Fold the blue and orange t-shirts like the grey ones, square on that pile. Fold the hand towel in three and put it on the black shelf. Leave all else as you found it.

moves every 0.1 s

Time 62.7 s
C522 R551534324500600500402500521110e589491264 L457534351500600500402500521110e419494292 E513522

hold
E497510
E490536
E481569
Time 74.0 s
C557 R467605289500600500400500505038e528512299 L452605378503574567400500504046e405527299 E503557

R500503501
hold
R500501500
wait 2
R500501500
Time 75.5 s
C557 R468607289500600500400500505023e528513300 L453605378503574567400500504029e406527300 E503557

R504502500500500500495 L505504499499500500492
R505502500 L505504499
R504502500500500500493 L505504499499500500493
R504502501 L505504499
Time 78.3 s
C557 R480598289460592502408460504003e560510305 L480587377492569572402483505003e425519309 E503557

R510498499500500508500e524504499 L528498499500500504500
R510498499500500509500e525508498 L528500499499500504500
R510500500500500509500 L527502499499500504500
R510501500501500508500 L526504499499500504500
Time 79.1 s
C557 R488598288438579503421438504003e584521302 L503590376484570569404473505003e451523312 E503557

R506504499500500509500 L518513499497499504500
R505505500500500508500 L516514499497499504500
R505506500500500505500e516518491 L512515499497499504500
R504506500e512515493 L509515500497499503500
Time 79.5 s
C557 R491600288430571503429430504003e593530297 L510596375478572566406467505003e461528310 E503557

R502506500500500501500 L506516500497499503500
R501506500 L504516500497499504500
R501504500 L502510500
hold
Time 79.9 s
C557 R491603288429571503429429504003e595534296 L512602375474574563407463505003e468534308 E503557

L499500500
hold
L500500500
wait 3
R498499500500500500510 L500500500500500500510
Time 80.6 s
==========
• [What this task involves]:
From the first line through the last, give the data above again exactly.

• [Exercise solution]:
Fold the blue and orange t-shirts like the grey ones, square on that pile. Fold the hand towel in three and put it on the black shelf. Leave all else as you found it.

moves every 0.1 s

Time 62.7 s
C522 R551534324500600500402500521110e589491264 L457534351500600500402500521110e419494292 E513522

hold
E497510
E490536
E481569
Time 74.0 s
C557 R467605289500600500400500505038e528512299 L452605378503574567400500504046e405527299 E503557

R500503501
hold
R500501500
wait 2
R500501500
Time 75.5 s
C557 R468607289500600500400500505023e528513300 L453605378503574567400500504029e406527300 E503557

R504502500500500500495 L505504499499500500492
R505502500 L505504499
R504502500500500500493 L505504499499500500493
R504502501 L505504499
Time 78.3 s
C557 R480598289460592502408460504003e560510305 L480587377492569572402483505003e425519309 E503557

R510498499500500508500e524504499 L528498499500500504500
R510498499500500509500e525508498 L528500499499500504500
R510500500500500509500 L527502499499500504500
R510501500501500508500 L526504499499500504500
Time 79.1 s
C557 R488598288438579503421438504003e584521302 L503590376484570569404473505003e451523312 E503557

R506504499500500509500 L518513499497499504500
R505505500500500508500 L516514499497499504500
R505506500500500505500e516518491 L512515499497499504500
R504506500e512515493 L509515500497499503500
Time 79.5 s
C557 R491600288430571503429430504003e593530297 L510596375478572566406467505003e461528310 E503557

R502506500500500501500 L506516500497499503500
R501506500 L504516500497499504500
R501504500 L502510500
hold
Time 79.9 s
C557 R491603288429571503429429504003e595534296 L512602375474574563407463505003e468534308 E503557

L499500500
hold
L500500500
wait 3
R498499500500500500510 L500500500500500500510
Time 80.6 s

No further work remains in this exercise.